I am currently bumping into stack overflow issues while trying to use large high-dimensional arrays in an Abaqus user material (UMAT) subroutine written in Modern Fortran. To indicate the magnitude, there are about 15 4-D and 5-D double-precision arrays and derived types with sizes like (100,12,52,10), (6,7,100,100,6) among many other double precision and integer variables local to the sub-program units (smaller subroutines contained in modules). I am testing it on a single element model resulting in 32 calls to the UMAT subroutine, which is clearly not that intensive. Below is the error message from the Abaqus/Standard solver.
*** Error: Runtime stack limit has been exceeded.
This may be caused by user subroutines with large data structures allocated on
the stack or recursion. For suggestions on how to resolve this problem, please
refer to the chapter "Ensuring thread safety" in the ABAQUS documentation.
*** ERROR CATEGORY: ELEMENT LOOP
I learnt that automatic arrays could be the issue (Stack overflow in Fortran 90, Anything helpful about Fortran stack overflow?) and looked at the memory management solutions to use heap instead of stack memory. So far I have tried dynamic allocation and de-allocation using Fortran allocatable arrays and Abaqus-specific thread-safe allocatable arrays (https://abaqus-docs.mit.edu/2017/English/SIMACAESUBRefMap/simasub-c-localarrays.htm). Solver executes successfully when running with smaller (both dynamic/static) arrays e.g. (20,12,52,3),(6,7,20,20,6) but none of them solved the issue when trying those large arrays.
I don't have much background in memory and process management and have tried all options that I could find on the internet.
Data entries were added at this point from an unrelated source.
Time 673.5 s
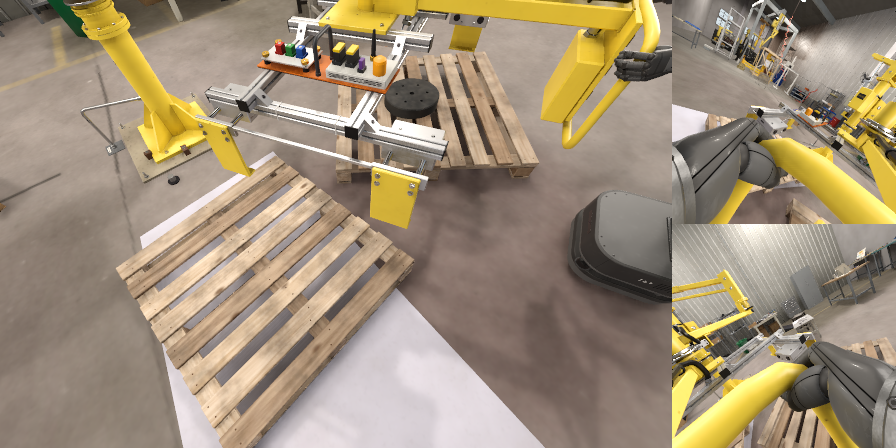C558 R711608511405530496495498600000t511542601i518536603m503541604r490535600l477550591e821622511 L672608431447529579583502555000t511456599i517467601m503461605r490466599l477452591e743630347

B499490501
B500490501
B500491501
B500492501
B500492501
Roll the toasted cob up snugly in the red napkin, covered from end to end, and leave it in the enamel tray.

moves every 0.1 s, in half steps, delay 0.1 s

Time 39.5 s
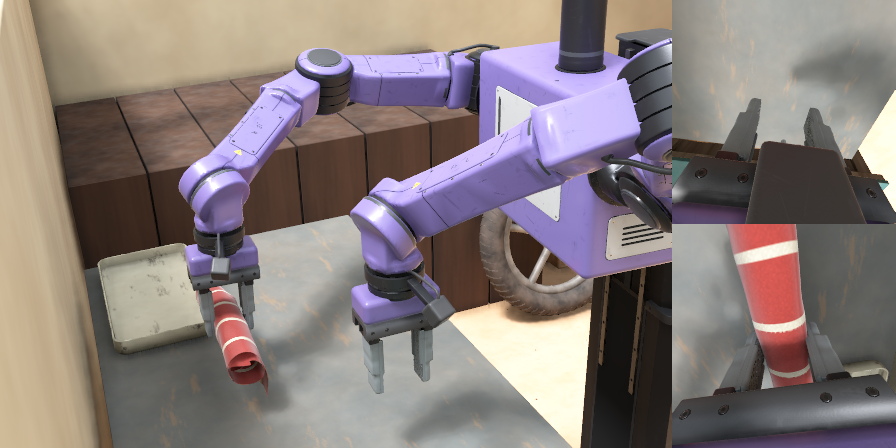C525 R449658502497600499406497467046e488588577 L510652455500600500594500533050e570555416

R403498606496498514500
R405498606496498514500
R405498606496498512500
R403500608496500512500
I am unable to provide the code blocks as it is a large one. Hope the provided info would suffice to get a reasonable picture. What would be the stack size for the above array sizes? Could it be possible that the other double precision variables or the intermediate calculations performed with the arrays are still too many to exceed the stack limit within 32 calls to the subroutine? What else could be the reason for the stack memory bottleneck? Any suggestions to resolve this would be helpful.